The idea was first floated in 2009, but experts say development has been hampered by the disparate nature and barriers between some of the cities involved.
The region has three borders: mainland China and the former colonies of Hong Kong and Macao, which are now semi-autonomous Special Administrative Regions of China, each maintaining separate immigration systems, legal systems, and even currencies.
Additionally, residents carry three different passports and ID cards, and speak two different forms of Chinese (Cantonese and Mandarin).
They even drive on different sides of the road, presenting endless obstacles for those hoping to take a carefree road trip with each other.
Critics say some of these problems were brought to the fore when the Shenzhen-Zhongshan Bridge’s sister project, the $20 billion Hong Kong-Zhuhai-Macau Bridge, opened in 2018.
This bridge connects the city of Zhuhai, in mainland China, with Macao, the gaming hub, and Hong Kong, the main financial center.
Even in 2019, a year after its launch, it was still struggling to attract traffic, recording just 4,000 trips a day, according to the Hong Kong Department of Transport. (For comparison, the Channel Tunnel in Europe, which connects France and Britain, attracted more than 8,000 vehicles on average a day in March this year, according to its website.)

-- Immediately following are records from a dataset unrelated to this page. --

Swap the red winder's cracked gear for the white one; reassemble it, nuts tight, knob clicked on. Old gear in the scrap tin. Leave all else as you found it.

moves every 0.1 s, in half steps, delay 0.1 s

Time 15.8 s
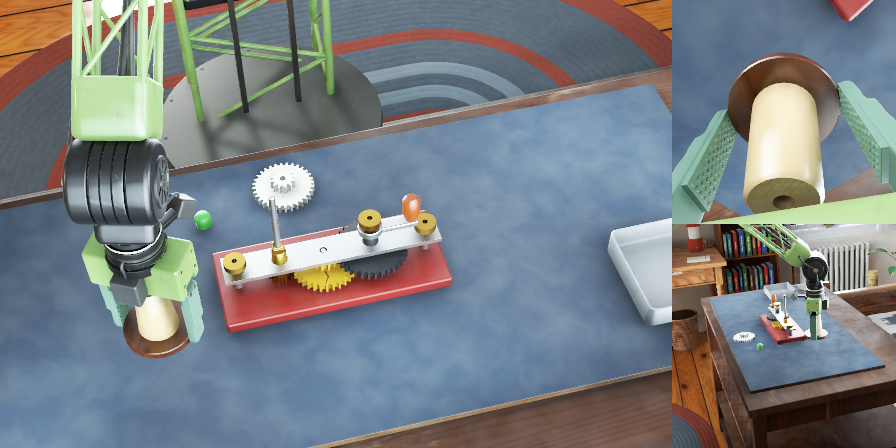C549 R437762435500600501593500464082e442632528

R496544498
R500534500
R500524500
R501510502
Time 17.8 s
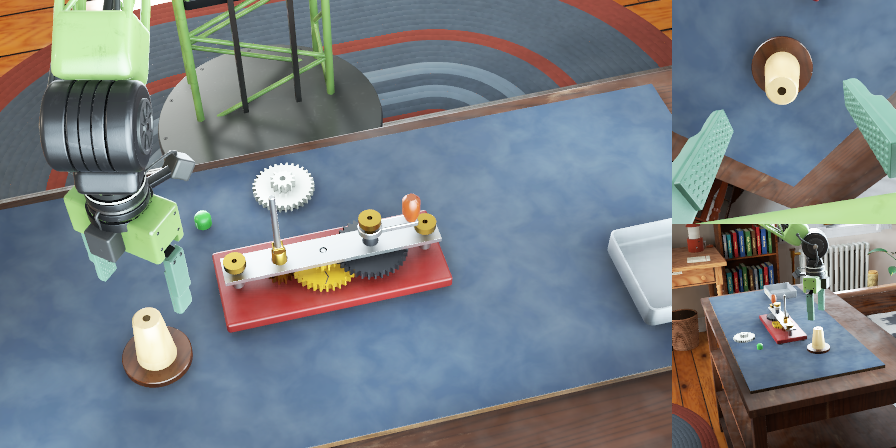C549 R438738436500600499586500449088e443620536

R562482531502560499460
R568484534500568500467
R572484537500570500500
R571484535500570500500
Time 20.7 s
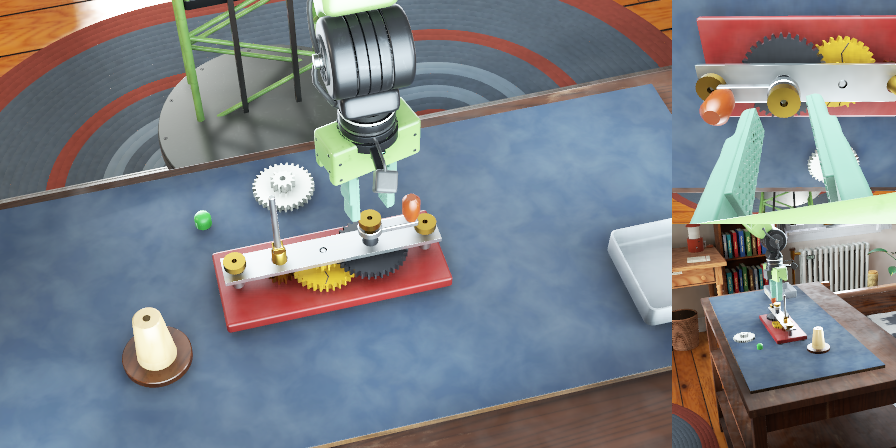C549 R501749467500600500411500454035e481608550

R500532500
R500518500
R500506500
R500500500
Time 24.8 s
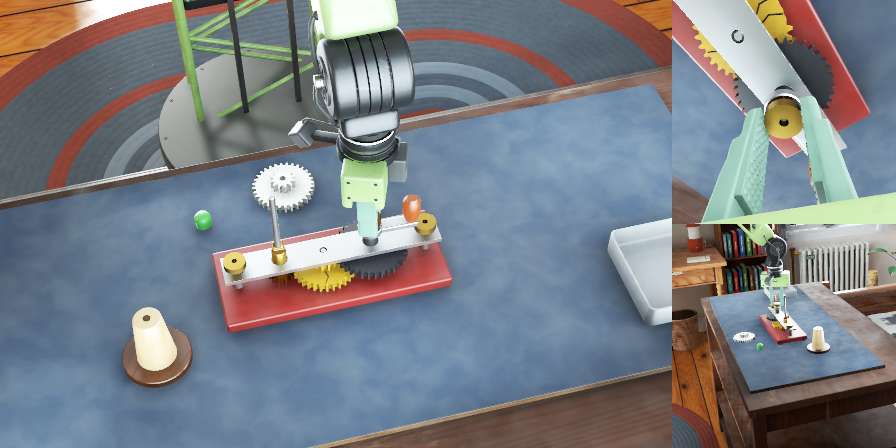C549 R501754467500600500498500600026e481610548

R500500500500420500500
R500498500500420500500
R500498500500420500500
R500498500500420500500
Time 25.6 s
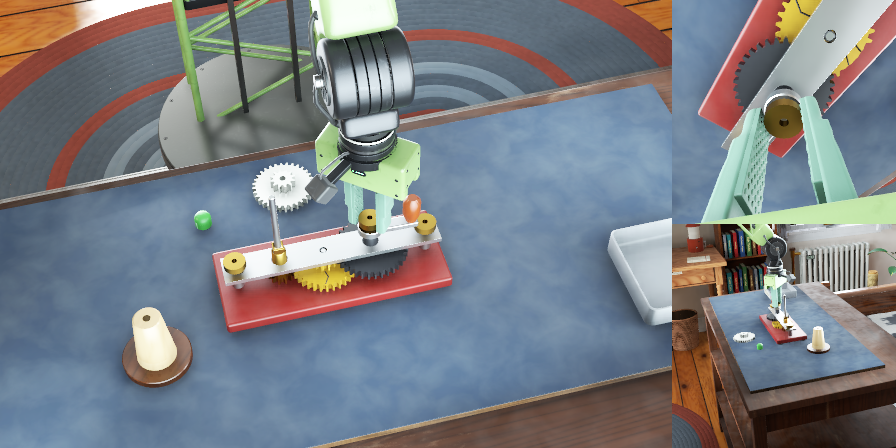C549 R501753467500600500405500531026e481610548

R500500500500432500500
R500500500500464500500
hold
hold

Experts attribute the tepid response to the need for travelers to obtain different visas and vehicle registrations to travel between the three locations, especially as high-speed ferries already crisscross the three cities on a daily basis and depart from central terminals more often than not. accessible than the border areas where the bridges begin.
Traffic on the Hong Kong bridge has been reduced to just hundreds of vehicles a day during the covid pandemic as each of the three regions sealed their borders as part of a strict “covid zero” policy, although use has increased since then. During the Labor Day holiday this month, state media reported up to 9,000 vehicles crossing daily.
Meanwhile, the controversy over the bridges goes beyond purely financial issues.
Some see the bridges as a political act. Opponents criticize Hong Kong’s bridge as a means to force assimilation and exert control over the city, rocked by pro-democracy protests in 2014 and 2019.
“Don’t worry, there will be traffic jams”
Even so, bridges also have their fans.
Xiao Geng, director of the Institute of Policy and Practice at the Shenzhen campus of the Chinese University of Hong Kong, says the Shenzhen-Zhongshan Bridge will help level the two areas.
“The western part of the coast is not as developed as the eastern, and there is also a huge discrepancy in property prices between the two,” Xiao said.
He also said the bridge was different from its predecessor, which had been beset by the “fundamentally different” systems of the three locations, which had put people off by driving up the cost of travel.
The latest bridge would connect two mainland Chinese cities that were already under the same regulations, he said.
“There is no need to worry. There will be traffic jams,” he said.